Here we find those instances where employees routinely steal time owed their employers; where these same employees appropriate office property, use them for their own purposes and who do so without permission.

These are all examples of theft done the slick way.

Evidently, these thieves could care less when they learn that, their honest neighbors, family and friends are the ones who will ultimately pay the price for crimes they do not commit.

Here we might cite some of what former Bahamas Chamber of Commerce President Dionisio D'Aguilar has already said about these kinds of criminals and the damage they get away with. Here he notes that, internal theft causes Bahamian businesses mind-boggling losses every year.

Mr. D'Aguilar also said that shrinkage, which includes many items, including spoiled goods, could cost this country's food-stores a combined $15 million a year.

We also understand that, Abaco Markets' president Gavin Watchorn has a similar tale of woe concerning the extent to which his firm has been victimized by the criminals in their Company’s employ.

Watchorn has also been reported as having said that, the level of stealing inflicted on his food-stores - both by staff and customers- had increased by 100 per cent.

This is absolutely disgraceful.

Yet again, we note that, in the end it is the Bahamian consumer who pays for these losses as theft is factored into the price of the goods.

Over the weekend, criminals did what they usually do – they went about their businesses that involve ripping other people off; raping and abusing some others and for sure, either maiming or killing some others.

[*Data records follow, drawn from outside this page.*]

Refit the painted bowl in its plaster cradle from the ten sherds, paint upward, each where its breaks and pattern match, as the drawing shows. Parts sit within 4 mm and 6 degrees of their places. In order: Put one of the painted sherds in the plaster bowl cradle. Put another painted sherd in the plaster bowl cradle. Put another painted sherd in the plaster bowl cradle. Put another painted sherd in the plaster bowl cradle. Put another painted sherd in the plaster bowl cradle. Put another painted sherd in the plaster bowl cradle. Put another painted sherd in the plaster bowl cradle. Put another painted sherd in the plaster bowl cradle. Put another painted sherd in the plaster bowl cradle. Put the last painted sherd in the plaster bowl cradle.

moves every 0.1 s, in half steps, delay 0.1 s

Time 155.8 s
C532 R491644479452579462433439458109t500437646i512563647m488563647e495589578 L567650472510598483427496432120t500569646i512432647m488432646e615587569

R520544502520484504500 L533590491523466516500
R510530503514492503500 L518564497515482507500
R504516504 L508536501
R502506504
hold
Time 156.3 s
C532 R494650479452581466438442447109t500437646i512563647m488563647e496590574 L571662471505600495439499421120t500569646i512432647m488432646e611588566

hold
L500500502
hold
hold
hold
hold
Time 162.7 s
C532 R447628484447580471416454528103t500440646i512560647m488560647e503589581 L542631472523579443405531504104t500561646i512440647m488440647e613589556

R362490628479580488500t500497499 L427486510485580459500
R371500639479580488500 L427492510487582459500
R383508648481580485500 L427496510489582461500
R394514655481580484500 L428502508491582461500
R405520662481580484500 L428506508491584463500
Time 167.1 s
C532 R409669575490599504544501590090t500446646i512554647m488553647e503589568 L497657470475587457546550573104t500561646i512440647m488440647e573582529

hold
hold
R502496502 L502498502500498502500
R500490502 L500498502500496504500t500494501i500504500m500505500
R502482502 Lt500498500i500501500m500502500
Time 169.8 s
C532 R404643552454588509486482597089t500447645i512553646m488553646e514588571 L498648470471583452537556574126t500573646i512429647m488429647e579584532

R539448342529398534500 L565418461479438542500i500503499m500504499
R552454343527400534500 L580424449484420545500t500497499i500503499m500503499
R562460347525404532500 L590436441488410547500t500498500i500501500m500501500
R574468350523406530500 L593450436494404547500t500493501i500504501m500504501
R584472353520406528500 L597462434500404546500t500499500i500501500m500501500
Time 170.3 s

Sadly, this is par for the course in today’s crime-ridden and sin-sickened Bahamas.

It is precisely this kind of society that has produced the kind of people who struck the Carnival this past weekend.

Here we cite the caper that involved the slickly successful theft of some motor-cycles used at the Carnival site in Oakes Field.

As we have read, “…Under the cover of darkness early last Saturday morning, thieves cut open a three-foot hole in the carnival’s perimeter fence, broke the lock of a trailer and made off with three motorcycles used to perform inside the “Globe of Death”.

“Becky Hitchcock, general manger of the carnival, said a show dog kept within the same trailer as the motorcycles alerted staff to the robbery. However, by the time the staff was alerted, the thieves were gone…”

And so, even as we note that the thieves were gone, note also that the crooks took with them two red and white 100cc Honda motorcycles and one red and white 70cc Honda motorcycle.

While we are today hopeful that the police will get to the bottom of this heist; we are not going to hold our breath as we wait.

But for sure, even as we might cite example after example of the kind of crimes and abuses Bahamians routinely inflict on each other, we do no such thing.

Instead, we call upon each and every Bahamian parent and all others who care for children to teach and show them how they should love and respect all other people; thus putting them on that path that would prevent them from becoming law-breakers, however artful.